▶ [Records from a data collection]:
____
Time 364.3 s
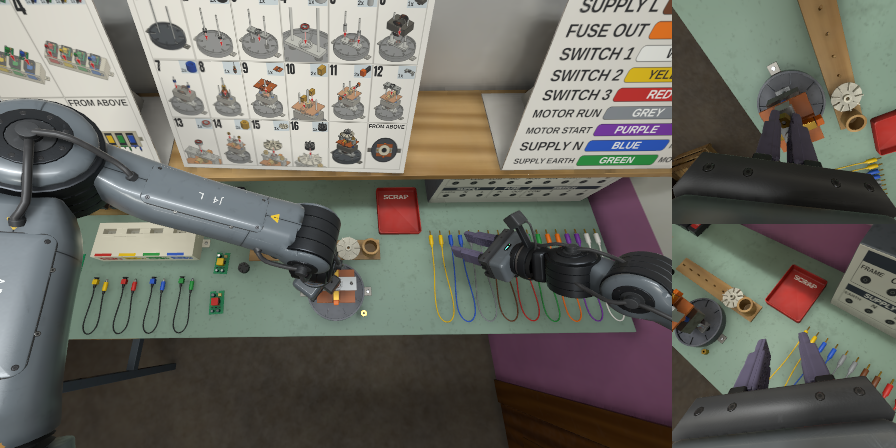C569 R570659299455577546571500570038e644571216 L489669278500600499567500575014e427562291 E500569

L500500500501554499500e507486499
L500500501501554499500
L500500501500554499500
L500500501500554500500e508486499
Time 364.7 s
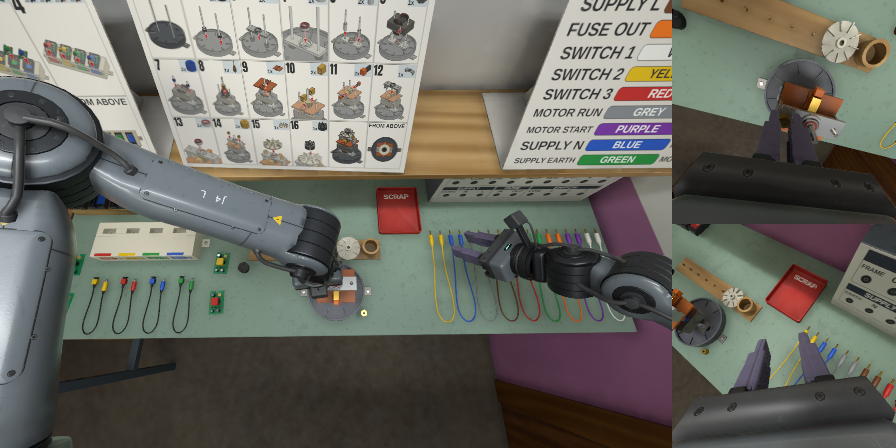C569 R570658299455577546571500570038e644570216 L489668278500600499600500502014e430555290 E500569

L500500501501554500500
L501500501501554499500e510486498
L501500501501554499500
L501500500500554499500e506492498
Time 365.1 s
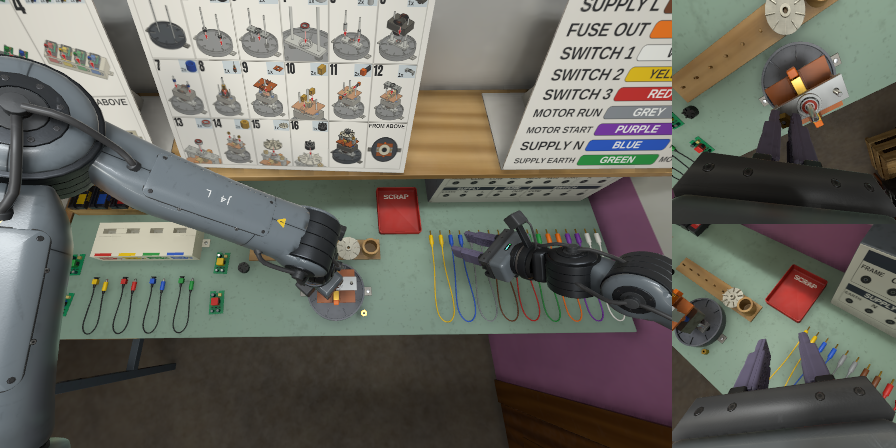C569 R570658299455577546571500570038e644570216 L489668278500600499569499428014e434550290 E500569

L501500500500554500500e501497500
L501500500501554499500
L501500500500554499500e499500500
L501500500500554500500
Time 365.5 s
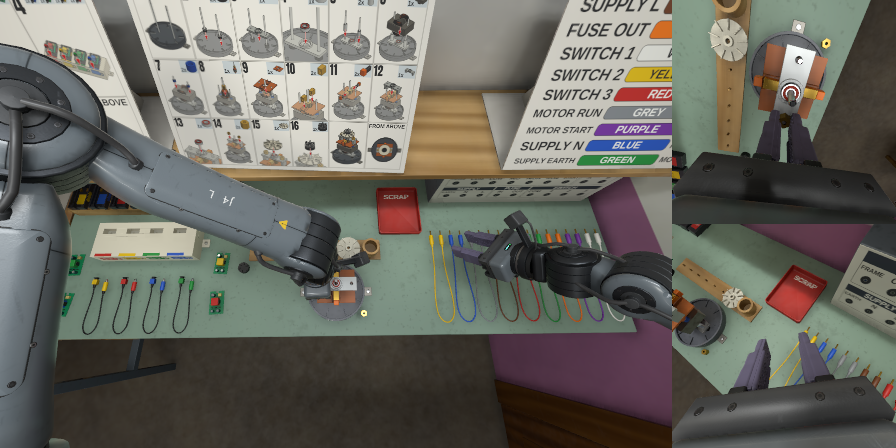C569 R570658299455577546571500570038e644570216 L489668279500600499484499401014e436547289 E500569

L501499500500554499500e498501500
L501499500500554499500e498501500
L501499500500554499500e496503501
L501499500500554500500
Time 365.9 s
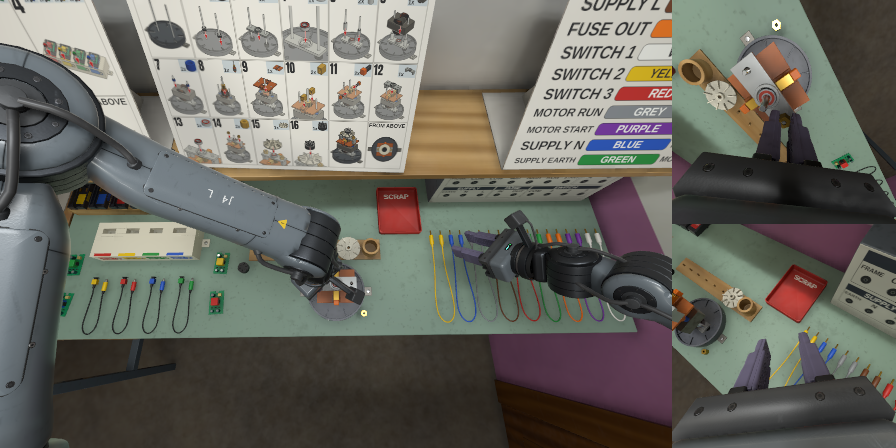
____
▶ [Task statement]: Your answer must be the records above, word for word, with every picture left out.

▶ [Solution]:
Time 364.3 s
C569 R570659299455577546571500570038e644571216 L489669278500600499567500575014e427562291 E500569

L500500500501554499500e507486499
L500500501501554499500
L500500501500554499500
L500500501500554500500e508486499
Time 364.7 s
C569 R570658299455577546571500570038e644570216 L489668278500600499600500502014e430555290 E500569

L500500501501554500500
L501500501501554499500e510486498
L501500501501554499500
L501500500500554499500e506492498
Time 365.1 s
C569 R570658299455577546571500570038e644570216 L489668278500600499569499428014e434550290 E500569

L501500500500554500500e501497500
L501500500501554499500
L501500500500554499500e499500500
L501500500500554500500
Time 365.5 s
C569 R570658299455577546571500570038e644570216 L489668279500600499484499401014e436547289 E500569

L501499500500554499500e498501500
L501499500500554499500e498501500
L501499500500554499500e496503501
L501499500500554500500
Time 365.9 s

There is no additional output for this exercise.